The paper proves that speculative decoding with local mask access samples from a distribution with large total-variation gap (up to 0.996) from the intended grammar-conditional distribution, and introduces the future-validity function to correct this via a Doob transform. Their oracle decoder achieves exact sampling, while approximate methods reduce Dyck TV by 14% (OneStep) or 97% (exact DP) with minimal overhead.
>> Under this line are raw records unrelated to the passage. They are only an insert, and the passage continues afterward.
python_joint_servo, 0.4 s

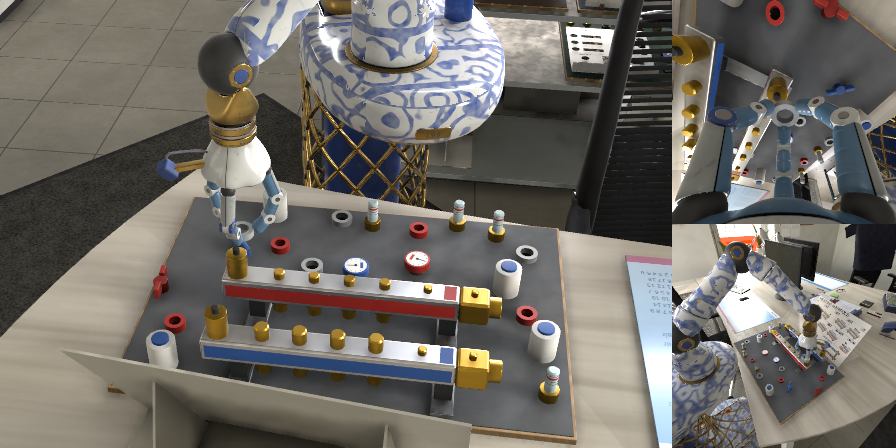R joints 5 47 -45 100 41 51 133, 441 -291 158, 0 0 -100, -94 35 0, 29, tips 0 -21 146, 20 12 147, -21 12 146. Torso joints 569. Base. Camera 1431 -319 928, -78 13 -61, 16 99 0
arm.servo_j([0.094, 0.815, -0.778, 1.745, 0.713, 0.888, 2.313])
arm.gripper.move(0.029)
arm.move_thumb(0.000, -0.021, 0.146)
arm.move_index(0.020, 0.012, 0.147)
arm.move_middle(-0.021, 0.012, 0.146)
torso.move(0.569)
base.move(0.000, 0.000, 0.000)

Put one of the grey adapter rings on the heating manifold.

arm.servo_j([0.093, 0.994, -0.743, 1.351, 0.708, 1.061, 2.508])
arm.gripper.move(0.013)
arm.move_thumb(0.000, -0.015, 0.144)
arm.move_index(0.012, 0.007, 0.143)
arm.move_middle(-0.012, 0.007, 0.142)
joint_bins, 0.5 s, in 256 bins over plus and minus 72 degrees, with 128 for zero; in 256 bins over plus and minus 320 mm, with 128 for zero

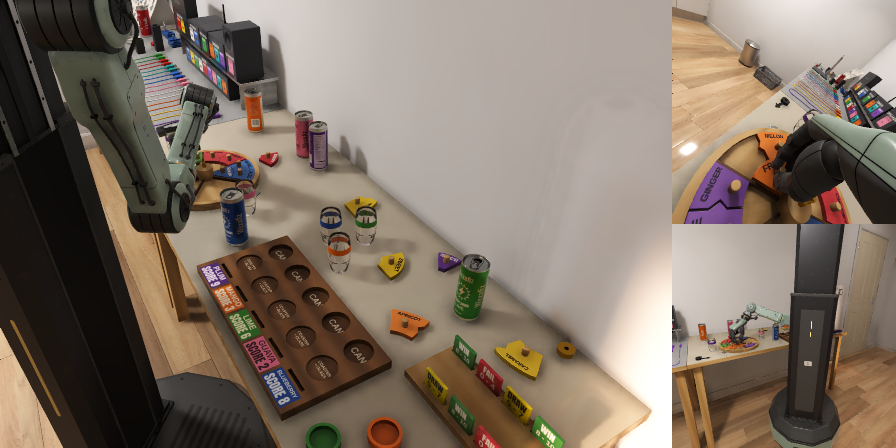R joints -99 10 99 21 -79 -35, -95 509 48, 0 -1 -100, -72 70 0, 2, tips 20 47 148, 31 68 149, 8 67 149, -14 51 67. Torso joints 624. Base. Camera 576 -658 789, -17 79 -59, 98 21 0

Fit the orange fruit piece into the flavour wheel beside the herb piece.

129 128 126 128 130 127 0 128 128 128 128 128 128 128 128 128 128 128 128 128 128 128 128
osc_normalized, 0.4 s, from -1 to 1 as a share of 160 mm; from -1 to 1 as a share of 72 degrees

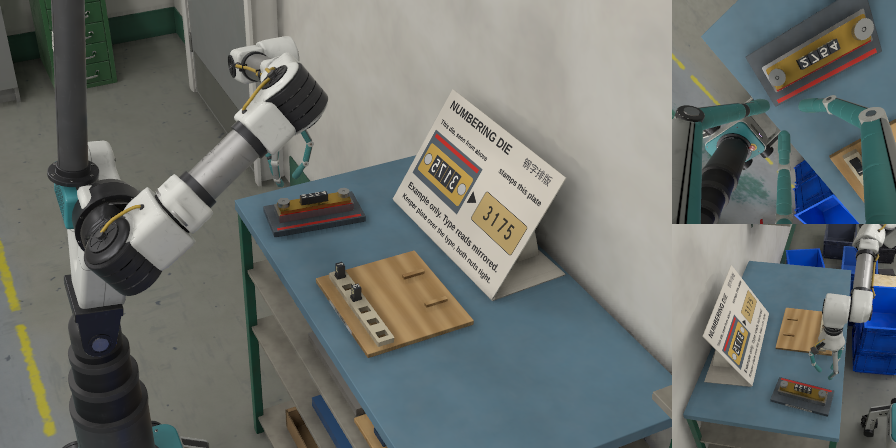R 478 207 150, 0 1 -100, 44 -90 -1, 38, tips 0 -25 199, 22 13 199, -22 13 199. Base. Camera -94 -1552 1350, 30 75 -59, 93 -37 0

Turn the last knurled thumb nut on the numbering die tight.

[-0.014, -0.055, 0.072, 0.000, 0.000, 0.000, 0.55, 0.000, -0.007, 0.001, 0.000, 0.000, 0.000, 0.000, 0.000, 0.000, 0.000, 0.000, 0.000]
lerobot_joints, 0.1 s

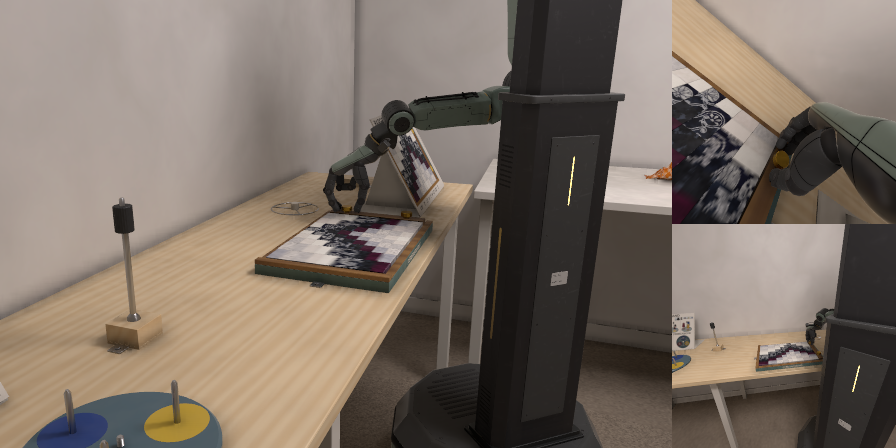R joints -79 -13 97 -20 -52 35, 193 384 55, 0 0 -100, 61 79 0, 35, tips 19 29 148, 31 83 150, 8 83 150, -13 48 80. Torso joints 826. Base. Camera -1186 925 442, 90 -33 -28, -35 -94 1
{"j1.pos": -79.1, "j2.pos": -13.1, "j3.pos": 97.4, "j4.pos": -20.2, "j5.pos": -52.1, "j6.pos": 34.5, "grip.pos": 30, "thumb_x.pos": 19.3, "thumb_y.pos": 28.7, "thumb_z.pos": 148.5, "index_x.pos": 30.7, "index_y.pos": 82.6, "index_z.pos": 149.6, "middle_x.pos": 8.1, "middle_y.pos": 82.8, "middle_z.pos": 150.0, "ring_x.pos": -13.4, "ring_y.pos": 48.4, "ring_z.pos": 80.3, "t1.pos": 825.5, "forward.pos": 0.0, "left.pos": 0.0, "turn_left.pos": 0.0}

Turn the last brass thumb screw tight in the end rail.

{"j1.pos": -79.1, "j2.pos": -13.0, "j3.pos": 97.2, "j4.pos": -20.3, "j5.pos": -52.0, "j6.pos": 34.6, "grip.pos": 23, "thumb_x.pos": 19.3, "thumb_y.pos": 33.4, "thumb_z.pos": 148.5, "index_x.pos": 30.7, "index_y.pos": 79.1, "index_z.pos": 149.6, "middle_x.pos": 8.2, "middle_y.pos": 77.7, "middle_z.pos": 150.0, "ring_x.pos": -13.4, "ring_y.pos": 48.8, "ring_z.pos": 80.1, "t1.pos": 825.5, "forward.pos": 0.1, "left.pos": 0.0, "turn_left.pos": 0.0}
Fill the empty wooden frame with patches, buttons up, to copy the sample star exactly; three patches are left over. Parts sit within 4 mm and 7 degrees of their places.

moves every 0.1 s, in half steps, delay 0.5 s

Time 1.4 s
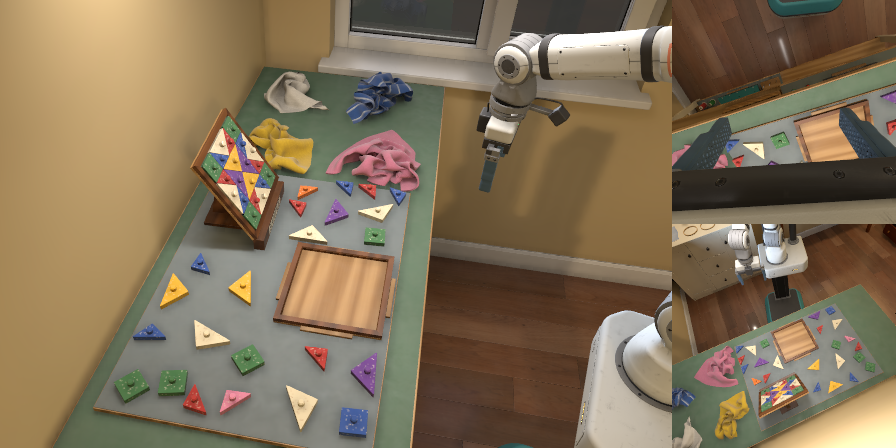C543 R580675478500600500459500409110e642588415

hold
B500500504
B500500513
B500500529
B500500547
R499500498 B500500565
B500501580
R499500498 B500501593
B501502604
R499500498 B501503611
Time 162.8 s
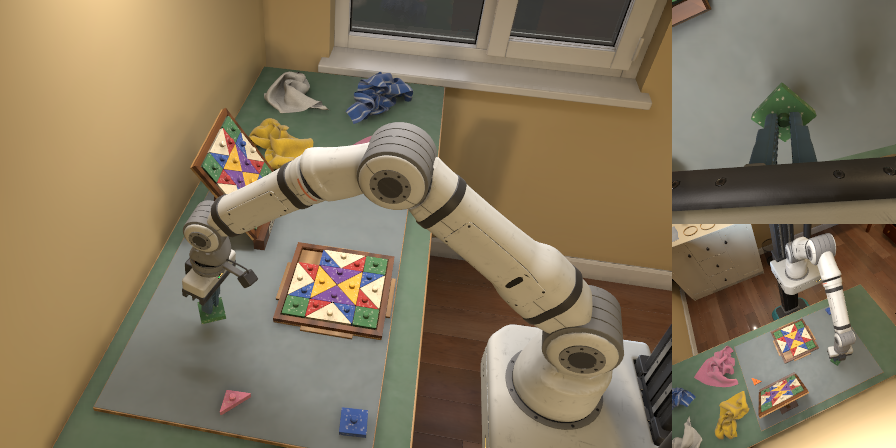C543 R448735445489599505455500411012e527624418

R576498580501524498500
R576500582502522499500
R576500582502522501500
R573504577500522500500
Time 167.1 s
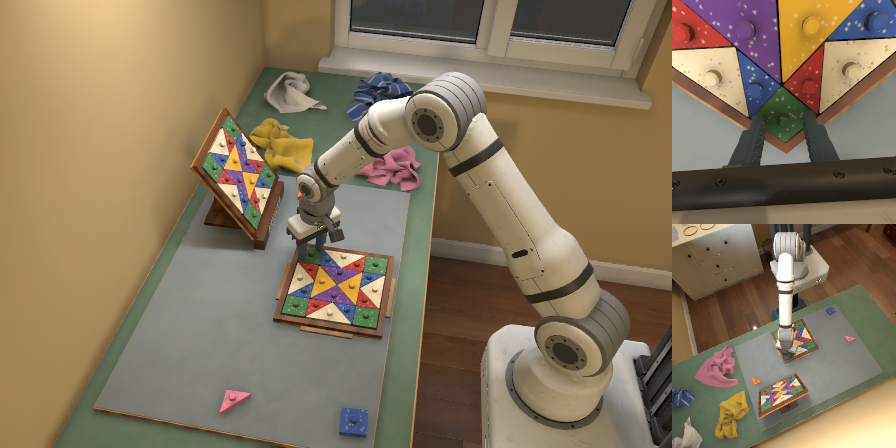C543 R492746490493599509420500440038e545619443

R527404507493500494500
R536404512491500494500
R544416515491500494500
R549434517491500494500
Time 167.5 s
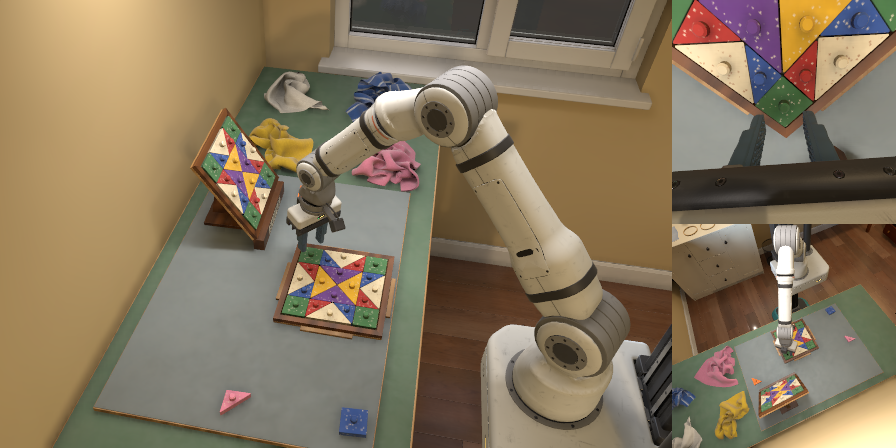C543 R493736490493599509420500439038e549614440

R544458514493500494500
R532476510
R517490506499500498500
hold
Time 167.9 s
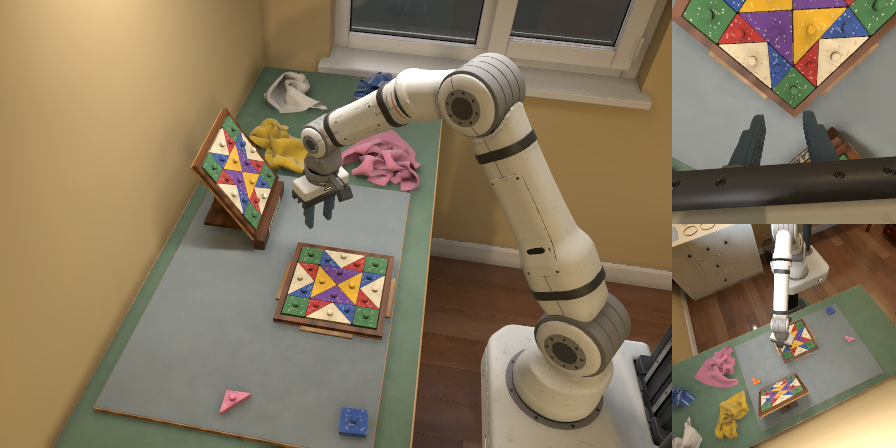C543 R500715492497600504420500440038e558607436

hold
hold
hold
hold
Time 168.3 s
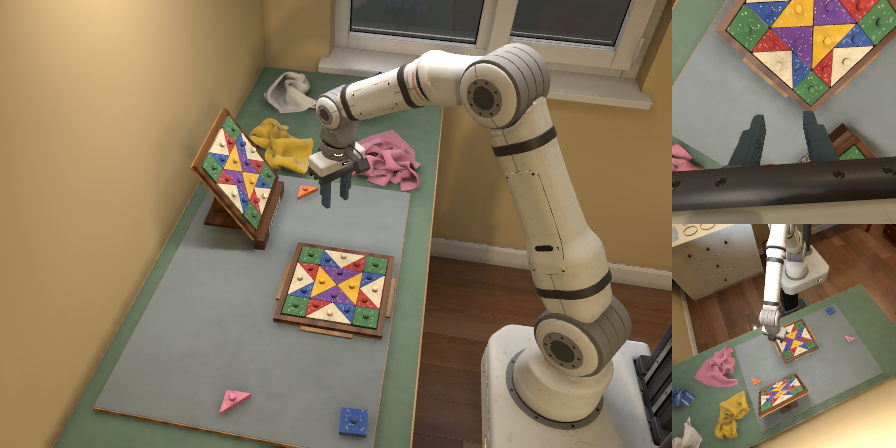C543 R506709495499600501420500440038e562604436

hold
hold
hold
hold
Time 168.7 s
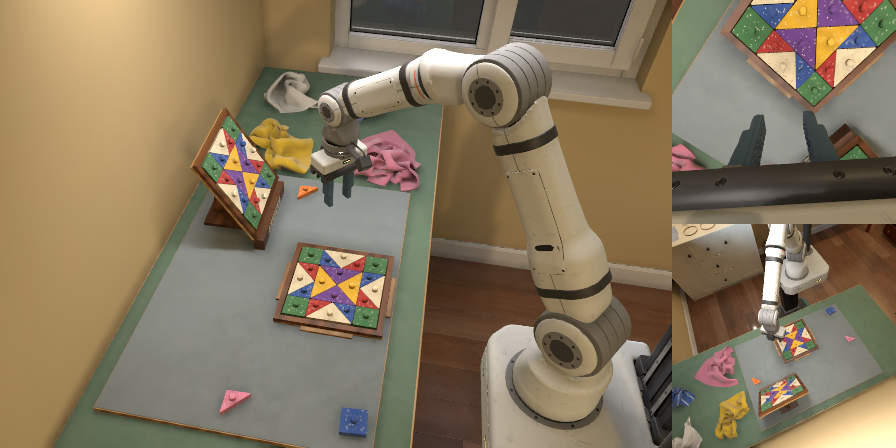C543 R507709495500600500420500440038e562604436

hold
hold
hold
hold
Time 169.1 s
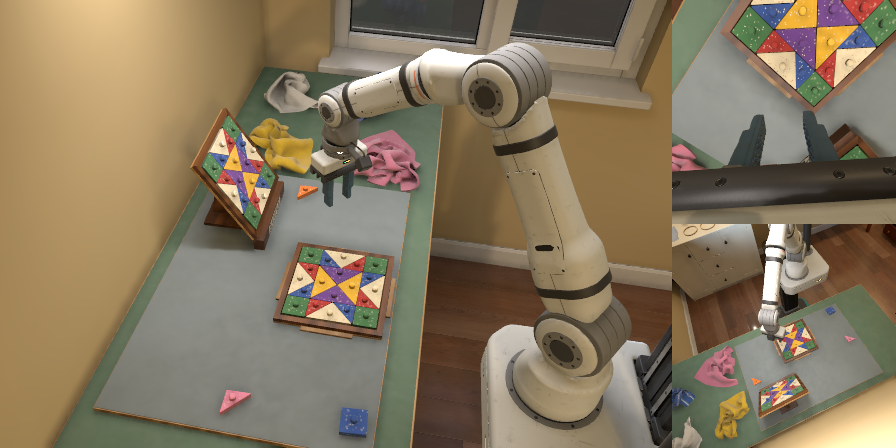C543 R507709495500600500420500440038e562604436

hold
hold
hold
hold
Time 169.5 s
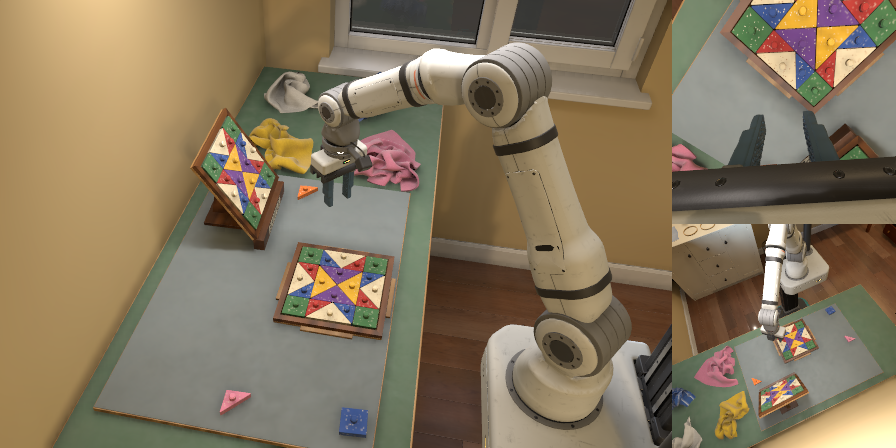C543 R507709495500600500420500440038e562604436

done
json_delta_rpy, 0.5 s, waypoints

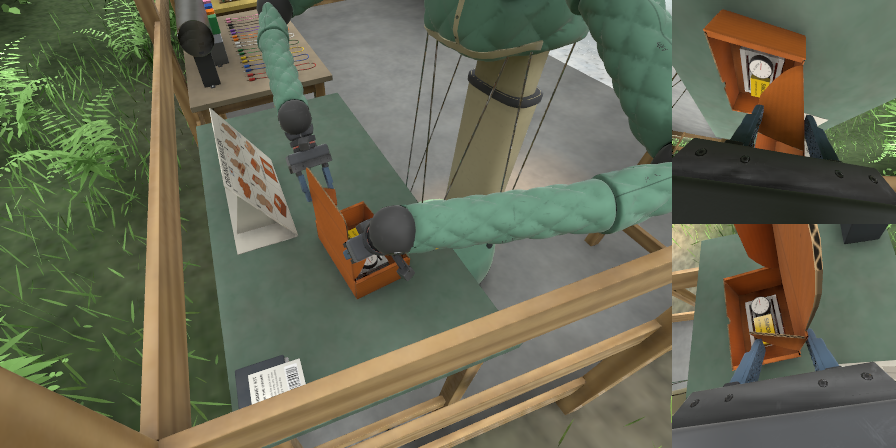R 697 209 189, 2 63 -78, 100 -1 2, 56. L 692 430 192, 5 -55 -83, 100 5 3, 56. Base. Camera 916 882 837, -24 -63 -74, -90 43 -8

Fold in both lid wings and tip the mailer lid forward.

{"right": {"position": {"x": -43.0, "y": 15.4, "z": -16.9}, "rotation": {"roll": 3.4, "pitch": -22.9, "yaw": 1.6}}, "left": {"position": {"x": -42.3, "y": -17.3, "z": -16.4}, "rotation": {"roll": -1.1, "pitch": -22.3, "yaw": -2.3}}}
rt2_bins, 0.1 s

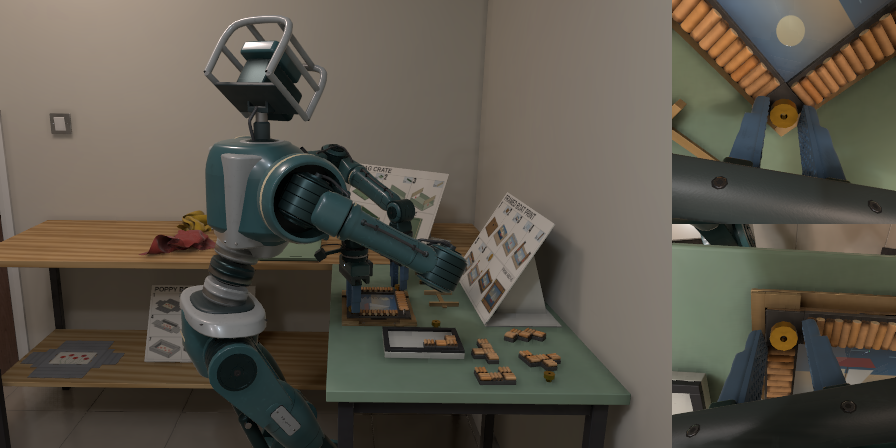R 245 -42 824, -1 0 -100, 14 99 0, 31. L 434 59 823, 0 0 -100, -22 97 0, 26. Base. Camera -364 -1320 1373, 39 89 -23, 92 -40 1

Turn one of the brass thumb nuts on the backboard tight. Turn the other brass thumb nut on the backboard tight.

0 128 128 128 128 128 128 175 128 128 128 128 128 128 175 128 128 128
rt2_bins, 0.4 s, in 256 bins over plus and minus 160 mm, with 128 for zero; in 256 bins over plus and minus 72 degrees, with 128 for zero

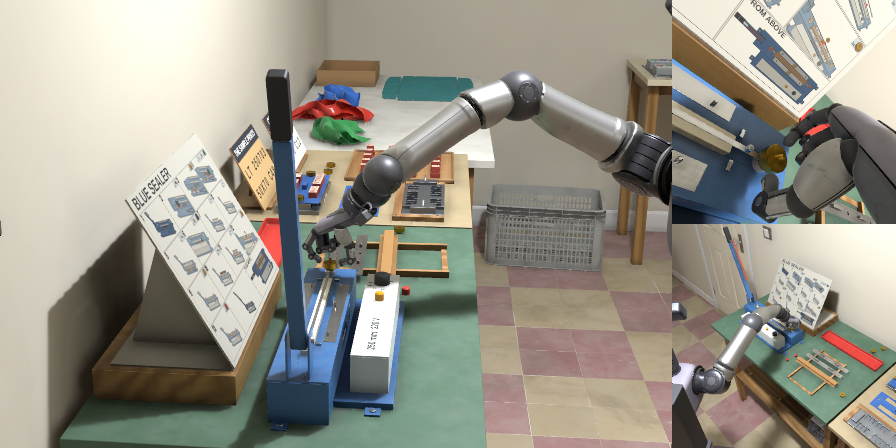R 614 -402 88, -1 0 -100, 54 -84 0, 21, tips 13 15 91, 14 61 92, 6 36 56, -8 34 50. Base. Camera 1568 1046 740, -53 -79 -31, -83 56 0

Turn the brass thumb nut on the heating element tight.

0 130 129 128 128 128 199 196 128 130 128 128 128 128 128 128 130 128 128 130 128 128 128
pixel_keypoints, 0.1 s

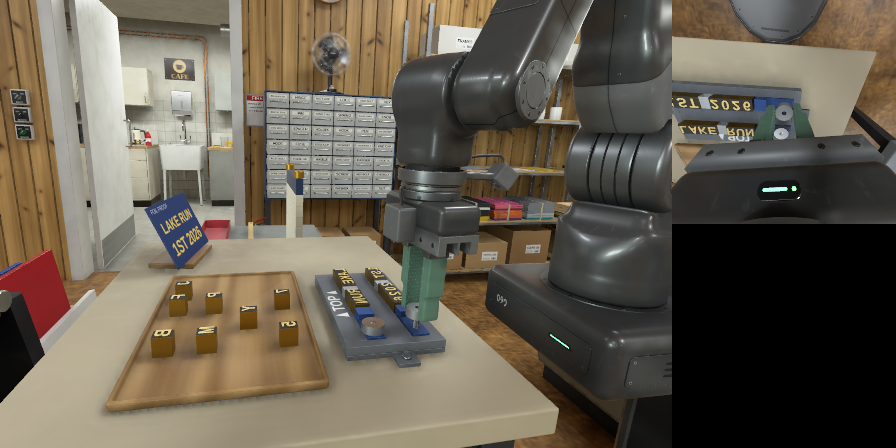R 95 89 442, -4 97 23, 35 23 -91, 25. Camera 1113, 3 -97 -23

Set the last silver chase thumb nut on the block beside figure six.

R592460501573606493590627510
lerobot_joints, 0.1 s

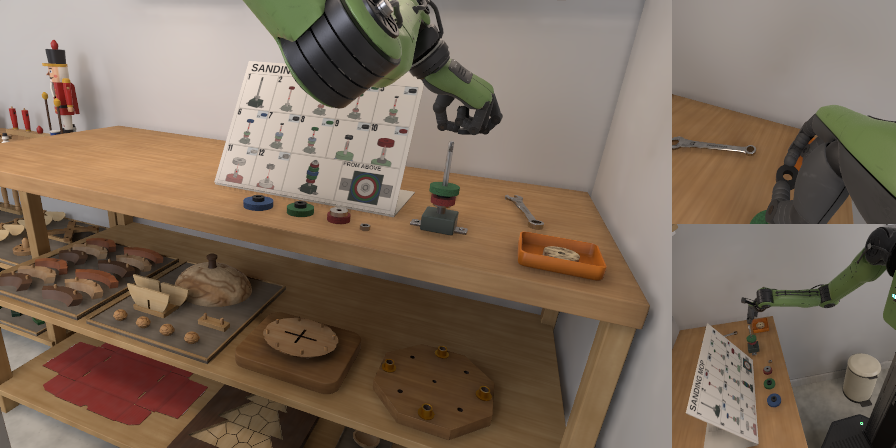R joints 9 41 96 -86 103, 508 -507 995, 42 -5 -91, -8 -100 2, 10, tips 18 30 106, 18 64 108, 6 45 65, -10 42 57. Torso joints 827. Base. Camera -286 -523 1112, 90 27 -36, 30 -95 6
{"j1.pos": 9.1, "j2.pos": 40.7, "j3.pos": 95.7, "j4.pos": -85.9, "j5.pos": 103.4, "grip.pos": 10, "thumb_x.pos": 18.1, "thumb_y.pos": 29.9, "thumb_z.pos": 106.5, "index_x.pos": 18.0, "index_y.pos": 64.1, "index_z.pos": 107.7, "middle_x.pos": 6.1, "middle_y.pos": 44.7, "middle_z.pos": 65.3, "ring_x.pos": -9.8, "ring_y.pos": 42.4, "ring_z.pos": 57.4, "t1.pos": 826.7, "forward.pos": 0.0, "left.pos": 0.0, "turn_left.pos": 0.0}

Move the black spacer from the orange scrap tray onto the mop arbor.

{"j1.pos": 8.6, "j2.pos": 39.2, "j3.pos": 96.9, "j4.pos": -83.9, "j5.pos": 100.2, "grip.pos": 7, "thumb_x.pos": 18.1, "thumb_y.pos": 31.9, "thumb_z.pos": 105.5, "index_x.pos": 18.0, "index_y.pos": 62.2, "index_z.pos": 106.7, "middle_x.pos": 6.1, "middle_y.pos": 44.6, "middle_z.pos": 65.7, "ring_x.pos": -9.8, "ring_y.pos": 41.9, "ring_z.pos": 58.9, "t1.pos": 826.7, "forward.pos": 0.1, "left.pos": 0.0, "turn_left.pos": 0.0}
Grammar-constrained generation is often combined with local vocabulary masking and speculative decoding, but the resulting sampling law is not the grammar-conditional distribution users usually intend. We show that any speculative decoder with local mask access, Leviathan rejection, and rollback soundness samples from the locally projected distribution $μ^{\mathrm{proj}}$ rather than the grammar-conditional distribution $μ^\star$. This extends the GAD impossibility result to speculative decoding; on Dyck grammars with Qwen3-8B, the total-variation gap can reach 0.996. We identify the future-validity function $Φ_t(y)=\Pr_p[\mathrm{valid\ completion}\mid y]$ as the missing correction statistic. The target distribution is a Doob transform of the base model with $h=Φ$, while local masking corresponds to setting $h$ to one. With exact $Φ$, our oracle decoder FVO-Spec samples exactly from $μ^\star$; with approximate $Φ$, we bound the resulting total-variation error. Because exact future validity is hard for general context-free grammars, we evaluate estimator hierarchies on tractable Dyck and finite JSON languages. OneStep reduces Dyck TV by 14% with under 1% throughput overhead, exact dynamic programming reduces it by 97%, and finite-language correction closes JSON gaps to numerical precision. All fidelity claims are scoped to enumerable grammars and token tries.